Künstler | Tiny Moving Parts | |
Album | Celebrate | |
Label | Big Scary Monsters | |
Erscheinungsjahr | 2016 | |
Bewertung |
„Celebrate handelt von Optimismus. Manche Dinge verursachen im Leben immer wieder Stress, doch man muss immer positiv denken, sonst zerstört man sich selbst“, sagt Dylan Mattheisen, der Gitarrist und Sänger der Tiny Moving Parts. Es ist eine Aussage, die auf dem dritten Album der Band aus Minnesota eindrucksvoll bestätigt wird. Jedoch nur, wenn man auf die Texte achtet. Jemand, der das nicht tut (oder beispielsweise keine Englisch spricht), wird wahrscheinlich ganz andere Themen ausmachen: Wut, Frust, Ausbruch.
Das Trio, neben Mattheisen bestehend aus den Brüdern Matthew und Billy Chevalier, zeigt damit beinahe prototypisch die Idee von Emo: harte Sounds von weichen Kerlen. Der Auftakt Good Enough kann als Paradebeispiel dafür gelten. „I’ve been looking for something to keep me warm / to help me sleep at night“, singt Mattheisen. Das ist auf dem Papier eine putzige Zeile, die beispielsweise zu einer Boygroup passen würde, danach schreit allerdings jemand „Come on“ mit einer Bedrohlichkeit und Aggressivität, wie es auch in einem Death-Metal-Song nicht unangemessen wäre. Dieser Effekt ist später noch mehrfach zu beobachten. In Common Cold muss man sich fragen, wie drei offensichtlich hochgradig neurotische junge Männer, die von Allergien, Klaustrophobie und Atemnot singen, so viel gottverdammten Drive entwickeln können. In Stay Warm beweisen Tiny Moving Parts, dass sie nicht nur einen Weg finden wollen, das Leben zu ertragen, sondern sogar etwas beitragen, gute Menschen sein, so uncool das auch klingen mag.
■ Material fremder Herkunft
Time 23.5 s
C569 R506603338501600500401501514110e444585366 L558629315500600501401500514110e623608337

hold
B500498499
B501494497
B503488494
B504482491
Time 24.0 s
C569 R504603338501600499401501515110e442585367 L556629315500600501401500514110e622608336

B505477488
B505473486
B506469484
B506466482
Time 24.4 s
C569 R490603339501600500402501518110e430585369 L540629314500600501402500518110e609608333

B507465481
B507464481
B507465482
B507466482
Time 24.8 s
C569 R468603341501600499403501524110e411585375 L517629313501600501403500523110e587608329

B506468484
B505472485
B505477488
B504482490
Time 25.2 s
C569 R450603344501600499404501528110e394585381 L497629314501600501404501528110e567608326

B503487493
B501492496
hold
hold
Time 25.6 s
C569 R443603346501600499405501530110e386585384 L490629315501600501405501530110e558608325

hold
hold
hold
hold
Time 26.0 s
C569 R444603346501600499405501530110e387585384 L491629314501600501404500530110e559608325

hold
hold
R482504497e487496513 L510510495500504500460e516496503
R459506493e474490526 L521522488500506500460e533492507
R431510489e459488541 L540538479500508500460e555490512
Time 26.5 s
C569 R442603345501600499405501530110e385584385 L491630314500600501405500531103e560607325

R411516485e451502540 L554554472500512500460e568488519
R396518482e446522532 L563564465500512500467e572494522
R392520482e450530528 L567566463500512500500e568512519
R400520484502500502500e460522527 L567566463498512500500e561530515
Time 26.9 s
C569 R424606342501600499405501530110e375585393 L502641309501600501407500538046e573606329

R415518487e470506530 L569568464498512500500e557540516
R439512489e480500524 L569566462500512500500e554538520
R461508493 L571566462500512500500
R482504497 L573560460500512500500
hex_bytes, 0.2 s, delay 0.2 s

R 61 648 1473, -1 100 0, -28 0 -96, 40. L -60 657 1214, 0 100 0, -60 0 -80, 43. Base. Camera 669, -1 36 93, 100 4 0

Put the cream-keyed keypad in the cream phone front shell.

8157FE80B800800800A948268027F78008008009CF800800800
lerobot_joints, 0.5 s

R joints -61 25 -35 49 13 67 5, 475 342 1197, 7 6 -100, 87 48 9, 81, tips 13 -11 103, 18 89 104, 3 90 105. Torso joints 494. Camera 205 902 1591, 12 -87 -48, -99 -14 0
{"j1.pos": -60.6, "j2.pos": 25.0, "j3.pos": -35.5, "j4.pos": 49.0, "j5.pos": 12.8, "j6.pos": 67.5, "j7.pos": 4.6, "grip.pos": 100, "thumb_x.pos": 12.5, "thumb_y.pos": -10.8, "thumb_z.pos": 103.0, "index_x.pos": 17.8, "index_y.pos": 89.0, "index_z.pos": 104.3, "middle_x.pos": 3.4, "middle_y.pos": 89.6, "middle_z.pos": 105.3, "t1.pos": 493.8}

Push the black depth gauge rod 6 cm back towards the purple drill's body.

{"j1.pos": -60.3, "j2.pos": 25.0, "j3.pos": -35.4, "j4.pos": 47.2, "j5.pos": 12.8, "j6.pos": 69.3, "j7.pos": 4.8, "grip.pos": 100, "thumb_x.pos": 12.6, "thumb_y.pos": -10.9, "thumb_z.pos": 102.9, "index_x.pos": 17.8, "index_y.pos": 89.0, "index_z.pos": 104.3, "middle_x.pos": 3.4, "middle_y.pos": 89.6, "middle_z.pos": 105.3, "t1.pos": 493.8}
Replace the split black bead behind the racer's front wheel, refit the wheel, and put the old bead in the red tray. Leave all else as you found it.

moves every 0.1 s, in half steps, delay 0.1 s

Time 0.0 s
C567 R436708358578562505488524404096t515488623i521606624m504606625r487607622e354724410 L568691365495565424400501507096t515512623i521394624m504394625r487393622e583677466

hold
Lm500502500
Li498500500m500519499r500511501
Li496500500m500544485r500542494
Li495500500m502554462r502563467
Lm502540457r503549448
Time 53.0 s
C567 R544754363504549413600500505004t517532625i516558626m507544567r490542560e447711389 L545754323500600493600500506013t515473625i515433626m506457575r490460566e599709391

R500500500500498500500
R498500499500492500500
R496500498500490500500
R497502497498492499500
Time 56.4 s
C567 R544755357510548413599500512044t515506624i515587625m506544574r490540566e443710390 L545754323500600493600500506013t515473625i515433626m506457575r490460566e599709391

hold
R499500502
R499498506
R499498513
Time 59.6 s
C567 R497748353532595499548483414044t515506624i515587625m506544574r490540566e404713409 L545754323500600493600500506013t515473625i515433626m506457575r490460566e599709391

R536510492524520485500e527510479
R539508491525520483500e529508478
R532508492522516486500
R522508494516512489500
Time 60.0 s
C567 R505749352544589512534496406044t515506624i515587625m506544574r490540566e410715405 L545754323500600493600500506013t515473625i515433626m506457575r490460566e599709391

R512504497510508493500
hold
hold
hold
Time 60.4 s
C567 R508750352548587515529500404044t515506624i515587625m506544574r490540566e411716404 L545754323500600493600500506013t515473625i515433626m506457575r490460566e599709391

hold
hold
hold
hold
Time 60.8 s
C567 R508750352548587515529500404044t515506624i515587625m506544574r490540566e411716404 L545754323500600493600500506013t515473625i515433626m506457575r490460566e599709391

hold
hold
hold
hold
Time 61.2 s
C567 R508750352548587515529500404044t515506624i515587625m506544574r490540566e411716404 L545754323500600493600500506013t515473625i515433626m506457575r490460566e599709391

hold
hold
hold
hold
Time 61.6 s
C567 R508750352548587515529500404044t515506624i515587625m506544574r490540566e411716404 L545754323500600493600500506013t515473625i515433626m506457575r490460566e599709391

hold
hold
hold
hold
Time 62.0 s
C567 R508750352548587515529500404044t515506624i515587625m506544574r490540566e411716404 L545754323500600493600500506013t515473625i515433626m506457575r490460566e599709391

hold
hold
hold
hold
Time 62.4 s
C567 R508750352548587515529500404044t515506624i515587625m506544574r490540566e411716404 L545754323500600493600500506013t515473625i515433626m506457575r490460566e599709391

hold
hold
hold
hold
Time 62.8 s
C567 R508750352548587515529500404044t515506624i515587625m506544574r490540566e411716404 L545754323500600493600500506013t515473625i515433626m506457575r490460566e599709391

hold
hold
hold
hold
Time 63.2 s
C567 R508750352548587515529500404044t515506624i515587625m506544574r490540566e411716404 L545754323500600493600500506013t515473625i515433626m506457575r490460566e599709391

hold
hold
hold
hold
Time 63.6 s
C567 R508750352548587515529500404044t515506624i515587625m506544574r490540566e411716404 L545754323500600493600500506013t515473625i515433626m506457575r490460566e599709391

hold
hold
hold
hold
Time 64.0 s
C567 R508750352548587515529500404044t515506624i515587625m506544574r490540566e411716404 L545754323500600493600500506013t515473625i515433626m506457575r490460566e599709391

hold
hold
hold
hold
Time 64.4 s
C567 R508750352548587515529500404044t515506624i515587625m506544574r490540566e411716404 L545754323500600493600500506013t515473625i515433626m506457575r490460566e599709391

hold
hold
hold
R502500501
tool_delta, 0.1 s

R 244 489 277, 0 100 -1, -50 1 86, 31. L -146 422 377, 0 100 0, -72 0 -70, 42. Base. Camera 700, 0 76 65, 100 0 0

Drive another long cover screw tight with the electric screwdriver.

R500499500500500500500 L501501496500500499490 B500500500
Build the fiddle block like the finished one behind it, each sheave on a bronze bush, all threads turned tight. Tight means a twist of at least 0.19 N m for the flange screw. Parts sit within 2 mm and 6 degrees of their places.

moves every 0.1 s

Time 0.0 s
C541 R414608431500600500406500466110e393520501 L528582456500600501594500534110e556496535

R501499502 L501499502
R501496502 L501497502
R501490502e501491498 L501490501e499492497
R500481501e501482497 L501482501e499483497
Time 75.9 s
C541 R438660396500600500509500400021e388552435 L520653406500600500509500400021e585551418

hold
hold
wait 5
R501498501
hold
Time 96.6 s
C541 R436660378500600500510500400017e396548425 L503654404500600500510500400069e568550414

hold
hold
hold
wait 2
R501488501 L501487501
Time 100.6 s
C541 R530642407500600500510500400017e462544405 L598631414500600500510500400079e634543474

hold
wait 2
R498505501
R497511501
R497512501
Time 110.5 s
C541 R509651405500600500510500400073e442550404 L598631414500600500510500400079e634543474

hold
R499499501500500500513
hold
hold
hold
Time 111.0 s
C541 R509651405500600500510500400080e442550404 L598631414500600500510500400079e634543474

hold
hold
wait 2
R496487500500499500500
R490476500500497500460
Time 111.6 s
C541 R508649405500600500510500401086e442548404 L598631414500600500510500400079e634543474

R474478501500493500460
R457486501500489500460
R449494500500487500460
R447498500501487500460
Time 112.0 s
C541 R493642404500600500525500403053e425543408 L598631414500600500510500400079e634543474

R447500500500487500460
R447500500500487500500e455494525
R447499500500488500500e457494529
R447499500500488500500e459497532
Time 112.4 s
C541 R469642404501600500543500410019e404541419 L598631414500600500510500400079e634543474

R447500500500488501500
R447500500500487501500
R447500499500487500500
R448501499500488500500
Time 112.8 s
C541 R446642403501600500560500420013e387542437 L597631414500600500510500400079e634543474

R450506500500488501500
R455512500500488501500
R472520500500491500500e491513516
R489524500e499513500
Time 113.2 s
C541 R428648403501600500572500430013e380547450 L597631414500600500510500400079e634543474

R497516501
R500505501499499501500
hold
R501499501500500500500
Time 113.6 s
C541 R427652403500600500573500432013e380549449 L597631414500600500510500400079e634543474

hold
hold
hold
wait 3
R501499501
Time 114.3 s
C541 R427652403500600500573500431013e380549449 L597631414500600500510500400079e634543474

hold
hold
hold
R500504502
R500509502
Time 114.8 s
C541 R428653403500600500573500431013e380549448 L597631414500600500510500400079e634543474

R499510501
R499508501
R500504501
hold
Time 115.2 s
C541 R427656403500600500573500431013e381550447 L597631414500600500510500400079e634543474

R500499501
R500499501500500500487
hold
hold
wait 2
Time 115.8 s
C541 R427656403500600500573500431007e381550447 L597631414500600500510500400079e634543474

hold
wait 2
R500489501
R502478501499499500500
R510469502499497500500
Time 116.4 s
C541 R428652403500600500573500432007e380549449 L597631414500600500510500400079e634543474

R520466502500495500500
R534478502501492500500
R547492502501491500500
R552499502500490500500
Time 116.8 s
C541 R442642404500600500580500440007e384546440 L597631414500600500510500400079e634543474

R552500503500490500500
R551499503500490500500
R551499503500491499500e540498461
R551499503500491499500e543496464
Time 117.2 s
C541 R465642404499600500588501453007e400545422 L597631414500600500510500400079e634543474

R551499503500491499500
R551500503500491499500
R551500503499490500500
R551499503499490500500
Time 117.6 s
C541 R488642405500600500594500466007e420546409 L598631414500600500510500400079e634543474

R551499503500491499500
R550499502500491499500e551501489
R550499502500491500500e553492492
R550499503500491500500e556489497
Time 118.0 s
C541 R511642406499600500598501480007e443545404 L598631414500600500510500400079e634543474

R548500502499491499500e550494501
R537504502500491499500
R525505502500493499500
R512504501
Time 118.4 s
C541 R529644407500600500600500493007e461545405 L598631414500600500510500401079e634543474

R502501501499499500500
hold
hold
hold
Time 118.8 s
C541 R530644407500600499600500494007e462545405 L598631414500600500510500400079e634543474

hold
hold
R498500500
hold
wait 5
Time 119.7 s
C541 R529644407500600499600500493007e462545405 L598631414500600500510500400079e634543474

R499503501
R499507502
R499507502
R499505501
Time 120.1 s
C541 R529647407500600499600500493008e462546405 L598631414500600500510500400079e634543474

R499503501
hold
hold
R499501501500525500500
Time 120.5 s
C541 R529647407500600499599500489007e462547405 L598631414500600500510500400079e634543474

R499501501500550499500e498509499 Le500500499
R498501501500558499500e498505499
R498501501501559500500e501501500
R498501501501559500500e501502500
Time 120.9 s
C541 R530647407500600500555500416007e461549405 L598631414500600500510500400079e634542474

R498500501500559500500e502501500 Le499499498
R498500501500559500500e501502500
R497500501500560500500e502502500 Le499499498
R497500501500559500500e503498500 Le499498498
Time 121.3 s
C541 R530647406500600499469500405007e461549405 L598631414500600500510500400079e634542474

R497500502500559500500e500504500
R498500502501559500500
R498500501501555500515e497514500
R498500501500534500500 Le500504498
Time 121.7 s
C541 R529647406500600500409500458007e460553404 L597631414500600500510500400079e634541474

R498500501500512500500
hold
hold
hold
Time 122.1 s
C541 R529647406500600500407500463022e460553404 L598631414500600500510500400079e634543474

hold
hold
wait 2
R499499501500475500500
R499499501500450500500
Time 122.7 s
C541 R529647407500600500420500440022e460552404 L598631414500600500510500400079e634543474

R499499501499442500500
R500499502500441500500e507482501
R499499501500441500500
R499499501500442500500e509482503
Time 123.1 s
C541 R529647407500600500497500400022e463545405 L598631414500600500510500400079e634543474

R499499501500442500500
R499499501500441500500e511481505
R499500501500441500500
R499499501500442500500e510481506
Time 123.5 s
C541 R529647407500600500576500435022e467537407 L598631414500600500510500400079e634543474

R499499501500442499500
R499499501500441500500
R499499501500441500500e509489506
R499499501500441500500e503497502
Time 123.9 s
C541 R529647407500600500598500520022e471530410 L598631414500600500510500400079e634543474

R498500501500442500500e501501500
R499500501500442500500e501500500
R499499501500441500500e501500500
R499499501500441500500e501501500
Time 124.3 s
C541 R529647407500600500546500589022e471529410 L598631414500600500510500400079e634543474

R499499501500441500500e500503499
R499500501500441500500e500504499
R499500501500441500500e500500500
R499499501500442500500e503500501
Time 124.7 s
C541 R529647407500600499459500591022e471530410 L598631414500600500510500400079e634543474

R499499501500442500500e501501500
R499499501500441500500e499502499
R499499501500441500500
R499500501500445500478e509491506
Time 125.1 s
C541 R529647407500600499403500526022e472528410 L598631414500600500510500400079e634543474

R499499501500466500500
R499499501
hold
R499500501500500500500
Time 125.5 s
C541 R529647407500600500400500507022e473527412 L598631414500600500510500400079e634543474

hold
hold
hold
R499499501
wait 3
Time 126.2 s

Die Stärke von Celebrate ist zum einen die Unbedingtheit, mit der das verfolgt wird. Das hymnische Birdhouse ist ein gutes Beispiel dafür, auch Volumes, das allen gefallen dürfte, die der Hardcore-Vergangenheit von Frank Turner nachtrauern, und auch etlichen, die eher seine neueren Sachen mögen. Zum anderen beweisen Tiny Moving Parts eine Musikalität, die ihrer Inbrunst in nichts nachsteht und dafür sorgt, dass ihr fast orthodoxes Emo-Credo hier höchst originelle Ausprägungen findet. Breathe Deep zeigt, wie gut sie das Spiel mit laut-leise-Dynamik beherrschen – vor allem aber zeigt es, wie viele andere Tricks und Ideen sie zu bieten haben, sodass man tatsächlich staunt, wie viel noch aus diesem Emo-Ding rauszuholen ist.
Es gibt viele Trommelwirbel auf diesem Album, eine gute Dosis Flageolett-Gitarren, vor allem aber ein sehr gewitztes Songwriting. Minnow, der letzte Song auf Celebrate, zeigt die ganze Bandbreite der Band auf, von Geschrei zu eingängig, von Frauenstimmen bis zu Chor-Passagen, von simplem Start-Stop-Effekt bis hin zu unerhörten Harmoniewechseln. Dass ihre Musik bei aller Ernsthaftigkeit und den sehr ambitionierten Sounds auch Spaß machen darf, ist ein großer Pluspunkt der Tiny Moving Parts, die wiederholt schon mit Modern Baseball auf Tour waren und als wichtigen Einfluss (neben einigen sehr ehrenwerten und sehr undergroundigen Helden) unter anderem auch Blink-182 benennen.
Minnesota ist ein weiterer Beweis dafür und deutet an, dass sie sich in ihrem Heimat-Bundesstaat wohl zu fühlen scheinen, auch in dem Wissen, dass sie Außenseiter sind. In Headache kann man kaum glauben, dass das bei so abgefahrenen Drums, einer so ungewöhnlichen Songstruktur und einem so absurd erscheinenden Slogan wie „I prefer this weight on my chest“ tatsächlich ein Begriff wie „eingängig“ in den Sinn kommt. Und Happy Birthday, der beste Song des Albums, bringt die Qualitäten des Trios am spektakulärsten zum Vorschein: alles ist hoch komplex, und alles brennt lichterloh.